Pero Lanyon se quedó demudado y levantó una mano temblorosa.
—No quiero ver ni oír hablar más del doctor Jekyll —dijo en voz alta y trémula—. He acabado con ese hombre, y te ruego que no aludas en mi presencia a una persona a quien tengo por muerta.
—Tonterías —dijo el señor Utterson, y luego, tras una pausa considerable, añadió—: ¿No hay nada que pueda hacer yo? —preguntó—. Los tres somos amigos desde antiguo, Lanyon, y ya no nos queda tiempo para hacer otros nuevos.
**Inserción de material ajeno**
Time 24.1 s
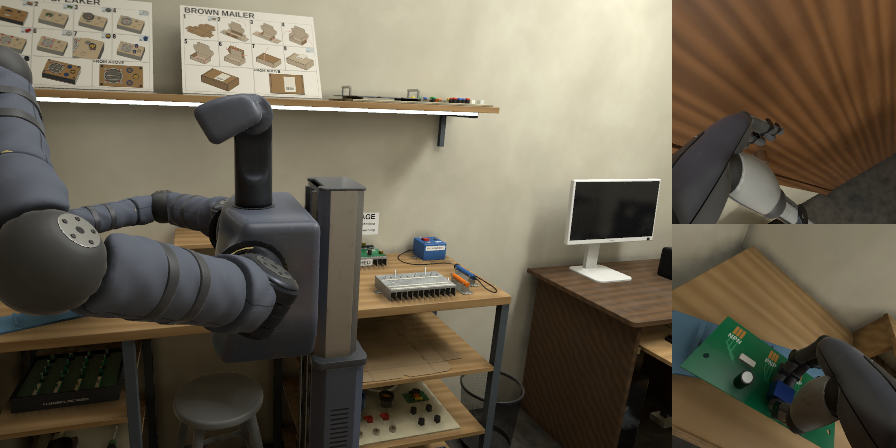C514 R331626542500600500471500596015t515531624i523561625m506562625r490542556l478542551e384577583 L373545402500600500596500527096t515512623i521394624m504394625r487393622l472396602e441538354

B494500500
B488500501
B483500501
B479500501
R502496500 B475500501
—No hay nada que hacer —replicó Lanyon—, pregúntale a él.
—Se niega a recibirme —explicó el abogado.
—No me sorprende. Algún día, Utterson, cuando yo haya muerto, tal vez llegues a averiguar la verdad de todo esto. No puedo añadir más. Entretanto, puedes hablarme de otras cosas, quédate y hazlo, por el amor de Dios; pero, si no puedes olvidar ese maldito asunto, entonces vete, pues no puedo soportarlo.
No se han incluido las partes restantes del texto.